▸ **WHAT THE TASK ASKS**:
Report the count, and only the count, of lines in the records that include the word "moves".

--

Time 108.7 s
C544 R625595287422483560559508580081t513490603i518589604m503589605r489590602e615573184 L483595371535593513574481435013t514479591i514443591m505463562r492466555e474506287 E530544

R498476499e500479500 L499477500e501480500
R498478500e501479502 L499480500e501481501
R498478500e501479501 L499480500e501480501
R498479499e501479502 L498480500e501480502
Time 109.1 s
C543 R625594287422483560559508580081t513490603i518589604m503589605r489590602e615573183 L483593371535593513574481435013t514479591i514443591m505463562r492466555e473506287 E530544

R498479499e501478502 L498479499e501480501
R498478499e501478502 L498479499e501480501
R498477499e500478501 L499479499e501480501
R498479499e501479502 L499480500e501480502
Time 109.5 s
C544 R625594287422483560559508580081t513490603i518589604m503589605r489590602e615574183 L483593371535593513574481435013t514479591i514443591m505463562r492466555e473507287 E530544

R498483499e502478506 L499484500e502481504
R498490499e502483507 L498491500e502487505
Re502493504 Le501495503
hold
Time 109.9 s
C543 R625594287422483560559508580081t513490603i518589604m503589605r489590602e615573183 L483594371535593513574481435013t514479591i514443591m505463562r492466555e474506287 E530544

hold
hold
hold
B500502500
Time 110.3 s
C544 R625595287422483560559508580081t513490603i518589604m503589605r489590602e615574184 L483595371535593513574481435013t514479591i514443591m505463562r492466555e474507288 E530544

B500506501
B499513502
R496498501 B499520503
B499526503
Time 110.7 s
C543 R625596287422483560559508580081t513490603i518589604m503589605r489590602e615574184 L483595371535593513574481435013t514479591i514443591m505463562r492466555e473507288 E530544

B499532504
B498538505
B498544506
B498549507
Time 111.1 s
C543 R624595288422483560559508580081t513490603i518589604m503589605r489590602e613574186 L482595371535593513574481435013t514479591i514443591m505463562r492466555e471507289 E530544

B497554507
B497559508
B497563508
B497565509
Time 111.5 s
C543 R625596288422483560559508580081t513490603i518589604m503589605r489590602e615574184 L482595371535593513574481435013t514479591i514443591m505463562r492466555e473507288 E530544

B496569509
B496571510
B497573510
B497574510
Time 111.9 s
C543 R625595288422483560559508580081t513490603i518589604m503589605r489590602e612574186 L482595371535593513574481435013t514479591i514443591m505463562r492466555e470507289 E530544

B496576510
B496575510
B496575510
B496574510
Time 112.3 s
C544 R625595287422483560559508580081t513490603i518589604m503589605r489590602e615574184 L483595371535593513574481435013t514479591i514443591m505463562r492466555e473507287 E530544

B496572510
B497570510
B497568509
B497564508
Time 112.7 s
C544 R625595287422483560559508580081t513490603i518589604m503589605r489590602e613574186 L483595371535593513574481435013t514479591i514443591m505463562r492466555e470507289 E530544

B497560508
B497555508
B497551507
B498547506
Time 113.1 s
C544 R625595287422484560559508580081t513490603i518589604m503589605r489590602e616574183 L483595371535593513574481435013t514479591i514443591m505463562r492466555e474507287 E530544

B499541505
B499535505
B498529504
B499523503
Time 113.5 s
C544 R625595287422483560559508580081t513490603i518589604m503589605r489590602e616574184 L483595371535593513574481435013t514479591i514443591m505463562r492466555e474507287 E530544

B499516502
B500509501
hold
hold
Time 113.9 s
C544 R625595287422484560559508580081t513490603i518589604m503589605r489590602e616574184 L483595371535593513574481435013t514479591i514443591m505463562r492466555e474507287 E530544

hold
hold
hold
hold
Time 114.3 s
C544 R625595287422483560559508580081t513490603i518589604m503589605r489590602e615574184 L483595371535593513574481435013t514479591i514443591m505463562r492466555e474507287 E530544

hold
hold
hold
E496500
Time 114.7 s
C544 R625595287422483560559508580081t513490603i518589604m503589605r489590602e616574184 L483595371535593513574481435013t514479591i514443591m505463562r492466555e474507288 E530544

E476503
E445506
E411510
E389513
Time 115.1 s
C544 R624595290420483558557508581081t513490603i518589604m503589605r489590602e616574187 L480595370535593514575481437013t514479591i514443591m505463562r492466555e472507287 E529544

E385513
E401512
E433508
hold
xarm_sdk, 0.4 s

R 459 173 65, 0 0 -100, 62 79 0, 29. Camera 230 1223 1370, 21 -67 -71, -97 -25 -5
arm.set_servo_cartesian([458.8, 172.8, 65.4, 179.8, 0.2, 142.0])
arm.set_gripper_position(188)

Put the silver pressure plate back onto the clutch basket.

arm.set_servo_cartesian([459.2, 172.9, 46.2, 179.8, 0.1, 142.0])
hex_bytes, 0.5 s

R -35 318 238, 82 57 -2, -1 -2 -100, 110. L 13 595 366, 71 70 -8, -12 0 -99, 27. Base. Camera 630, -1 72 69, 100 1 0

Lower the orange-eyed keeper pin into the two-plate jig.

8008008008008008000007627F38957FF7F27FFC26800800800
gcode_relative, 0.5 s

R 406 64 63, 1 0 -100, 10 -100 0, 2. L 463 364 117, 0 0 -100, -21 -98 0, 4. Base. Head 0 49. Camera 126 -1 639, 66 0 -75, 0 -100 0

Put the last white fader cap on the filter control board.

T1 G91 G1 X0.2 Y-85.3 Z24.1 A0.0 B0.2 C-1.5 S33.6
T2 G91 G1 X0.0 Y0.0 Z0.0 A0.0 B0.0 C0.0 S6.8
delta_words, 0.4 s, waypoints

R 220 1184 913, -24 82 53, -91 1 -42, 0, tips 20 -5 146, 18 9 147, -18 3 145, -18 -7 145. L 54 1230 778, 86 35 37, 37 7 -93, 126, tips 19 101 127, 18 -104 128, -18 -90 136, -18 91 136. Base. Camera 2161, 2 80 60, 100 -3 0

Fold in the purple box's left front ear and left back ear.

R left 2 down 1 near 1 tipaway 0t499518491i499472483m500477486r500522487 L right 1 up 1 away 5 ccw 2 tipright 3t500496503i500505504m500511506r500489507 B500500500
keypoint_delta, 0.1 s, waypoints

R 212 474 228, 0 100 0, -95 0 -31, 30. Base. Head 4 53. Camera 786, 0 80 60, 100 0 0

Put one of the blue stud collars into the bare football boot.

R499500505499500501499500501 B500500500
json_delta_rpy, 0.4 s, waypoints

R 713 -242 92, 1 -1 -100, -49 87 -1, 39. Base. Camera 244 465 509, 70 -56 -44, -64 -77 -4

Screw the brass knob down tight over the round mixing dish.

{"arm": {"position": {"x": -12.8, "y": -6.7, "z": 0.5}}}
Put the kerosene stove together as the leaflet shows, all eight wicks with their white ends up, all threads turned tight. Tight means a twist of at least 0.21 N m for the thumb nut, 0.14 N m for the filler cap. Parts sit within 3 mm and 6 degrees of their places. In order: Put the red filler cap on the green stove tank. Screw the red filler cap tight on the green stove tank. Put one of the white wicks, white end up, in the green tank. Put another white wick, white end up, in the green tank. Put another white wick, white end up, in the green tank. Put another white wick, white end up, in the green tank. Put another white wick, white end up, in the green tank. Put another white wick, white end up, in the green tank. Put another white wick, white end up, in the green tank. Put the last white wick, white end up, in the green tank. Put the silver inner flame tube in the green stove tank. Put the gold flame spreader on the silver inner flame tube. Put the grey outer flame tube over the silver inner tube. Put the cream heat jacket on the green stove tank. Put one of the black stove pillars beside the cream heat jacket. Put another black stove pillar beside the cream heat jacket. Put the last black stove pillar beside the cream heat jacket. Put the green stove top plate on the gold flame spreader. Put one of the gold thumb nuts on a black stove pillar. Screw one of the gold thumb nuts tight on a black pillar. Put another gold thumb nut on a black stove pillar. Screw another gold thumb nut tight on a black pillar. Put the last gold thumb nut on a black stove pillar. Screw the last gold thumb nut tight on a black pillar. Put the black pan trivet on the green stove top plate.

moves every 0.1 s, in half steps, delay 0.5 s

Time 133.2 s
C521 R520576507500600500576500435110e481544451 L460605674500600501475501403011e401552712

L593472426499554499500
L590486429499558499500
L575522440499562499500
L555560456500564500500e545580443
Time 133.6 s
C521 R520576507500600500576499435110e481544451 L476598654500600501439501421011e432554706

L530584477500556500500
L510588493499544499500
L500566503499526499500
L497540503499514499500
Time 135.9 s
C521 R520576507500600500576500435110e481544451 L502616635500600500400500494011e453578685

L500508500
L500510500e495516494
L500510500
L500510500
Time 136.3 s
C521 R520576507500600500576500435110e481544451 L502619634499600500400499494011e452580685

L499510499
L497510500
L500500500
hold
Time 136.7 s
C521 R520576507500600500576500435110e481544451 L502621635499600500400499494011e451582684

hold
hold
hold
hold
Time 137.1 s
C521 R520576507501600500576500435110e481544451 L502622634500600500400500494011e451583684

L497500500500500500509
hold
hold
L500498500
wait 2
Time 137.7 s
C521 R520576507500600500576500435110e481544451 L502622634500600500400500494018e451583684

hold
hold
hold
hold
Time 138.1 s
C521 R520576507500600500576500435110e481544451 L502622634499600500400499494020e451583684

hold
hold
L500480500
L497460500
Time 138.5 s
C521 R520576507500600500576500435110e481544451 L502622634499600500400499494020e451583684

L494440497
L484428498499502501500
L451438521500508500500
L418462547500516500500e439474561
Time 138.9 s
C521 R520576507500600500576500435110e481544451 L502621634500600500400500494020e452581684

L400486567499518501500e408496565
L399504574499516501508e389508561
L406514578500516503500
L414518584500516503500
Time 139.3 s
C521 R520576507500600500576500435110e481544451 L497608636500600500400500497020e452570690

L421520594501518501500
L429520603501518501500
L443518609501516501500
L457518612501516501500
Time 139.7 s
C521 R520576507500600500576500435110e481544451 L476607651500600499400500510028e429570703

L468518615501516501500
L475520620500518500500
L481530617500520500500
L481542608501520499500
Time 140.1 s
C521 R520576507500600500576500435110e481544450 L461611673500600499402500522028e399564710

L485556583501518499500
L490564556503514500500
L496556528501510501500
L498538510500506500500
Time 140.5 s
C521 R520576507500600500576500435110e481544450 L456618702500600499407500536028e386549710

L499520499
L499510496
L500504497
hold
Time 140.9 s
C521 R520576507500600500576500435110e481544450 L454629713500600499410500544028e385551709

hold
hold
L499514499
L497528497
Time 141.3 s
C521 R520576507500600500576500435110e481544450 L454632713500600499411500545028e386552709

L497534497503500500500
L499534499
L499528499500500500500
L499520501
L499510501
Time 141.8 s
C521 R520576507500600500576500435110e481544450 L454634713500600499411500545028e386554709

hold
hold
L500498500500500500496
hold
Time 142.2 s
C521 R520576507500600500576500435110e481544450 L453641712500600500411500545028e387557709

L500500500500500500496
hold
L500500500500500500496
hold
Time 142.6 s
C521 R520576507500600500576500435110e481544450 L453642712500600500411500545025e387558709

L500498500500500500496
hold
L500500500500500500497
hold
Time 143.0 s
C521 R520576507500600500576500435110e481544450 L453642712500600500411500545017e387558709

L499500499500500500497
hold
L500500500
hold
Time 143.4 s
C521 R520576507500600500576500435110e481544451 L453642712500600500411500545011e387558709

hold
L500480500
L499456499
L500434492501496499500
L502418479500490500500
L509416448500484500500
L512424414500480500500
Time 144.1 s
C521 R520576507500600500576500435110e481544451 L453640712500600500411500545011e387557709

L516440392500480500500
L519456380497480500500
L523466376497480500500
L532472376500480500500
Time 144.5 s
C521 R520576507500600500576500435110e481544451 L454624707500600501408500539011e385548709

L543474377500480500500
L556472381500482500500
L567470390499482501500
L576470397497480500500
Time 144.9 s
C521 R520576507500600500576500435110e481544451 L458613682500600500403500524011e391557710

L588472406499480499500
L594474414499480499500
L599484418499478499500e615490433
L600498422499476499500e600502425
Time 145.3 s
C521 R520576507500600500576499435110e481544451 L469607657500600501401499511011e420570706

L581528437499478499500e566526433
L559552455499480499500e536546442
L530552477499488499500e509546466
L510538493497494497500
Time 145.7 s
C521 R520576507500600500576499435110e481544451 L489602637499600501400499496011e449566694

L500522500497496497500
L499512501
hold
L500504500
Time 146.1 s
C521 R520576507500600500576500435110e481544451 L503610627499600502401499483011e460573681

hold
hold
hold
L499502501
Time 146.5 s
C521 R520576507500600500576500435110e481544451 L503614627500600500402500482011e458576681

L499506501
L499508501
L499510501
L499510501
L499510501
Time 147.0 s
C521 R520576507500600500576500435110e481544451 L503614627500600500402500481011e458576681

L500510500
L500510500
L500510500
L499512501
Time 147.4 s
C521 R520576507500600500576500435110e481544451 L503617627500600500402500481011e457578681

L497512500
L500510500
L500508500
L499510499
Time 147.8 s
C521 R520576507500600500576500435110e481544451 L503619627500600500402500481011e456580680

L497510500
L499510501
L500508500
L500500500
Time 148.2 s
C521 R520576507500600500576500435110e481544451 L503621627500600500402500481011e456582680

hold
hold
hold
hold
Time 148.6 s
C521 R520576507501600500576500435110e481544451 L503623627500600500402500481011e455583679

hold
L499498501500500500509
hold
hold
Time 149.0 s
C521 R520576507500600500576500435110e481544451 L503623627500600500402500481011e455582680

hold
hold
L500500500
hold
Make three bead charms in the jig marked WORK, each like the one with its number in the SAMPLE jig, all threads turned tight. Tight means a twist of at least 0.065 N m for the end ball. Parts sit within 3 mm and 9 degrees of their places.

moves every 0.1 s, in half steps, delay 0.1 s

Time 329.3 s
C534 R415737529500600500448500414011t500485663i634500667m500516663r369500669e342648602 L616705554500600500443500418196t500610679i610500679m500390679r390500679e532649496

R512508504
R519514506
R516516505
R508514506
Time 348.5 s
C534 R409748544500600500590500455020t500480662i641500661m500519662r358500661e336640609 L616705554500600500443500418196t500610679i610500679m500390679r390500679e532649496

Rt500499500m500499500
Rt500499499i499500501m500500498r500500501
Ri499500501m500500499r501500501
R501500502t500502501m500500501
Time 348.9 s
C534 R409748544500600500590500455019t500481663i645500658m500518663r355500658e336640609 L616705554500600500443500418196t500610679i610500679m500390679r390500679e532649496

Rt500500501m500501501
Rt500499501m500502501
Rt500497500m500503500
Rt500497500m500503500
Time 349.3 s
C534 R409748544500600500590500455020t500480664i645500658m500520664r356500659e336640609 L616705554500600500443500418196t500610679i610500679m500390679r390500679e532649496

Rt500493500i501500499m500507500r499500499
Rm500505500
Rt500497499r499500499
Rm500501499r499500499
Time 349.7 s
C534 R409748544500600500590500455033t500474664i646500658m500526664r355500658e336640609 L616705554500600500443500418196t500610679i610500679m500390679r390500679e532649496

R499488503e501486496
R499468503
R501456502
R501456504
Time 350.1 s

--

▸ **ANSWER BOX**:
2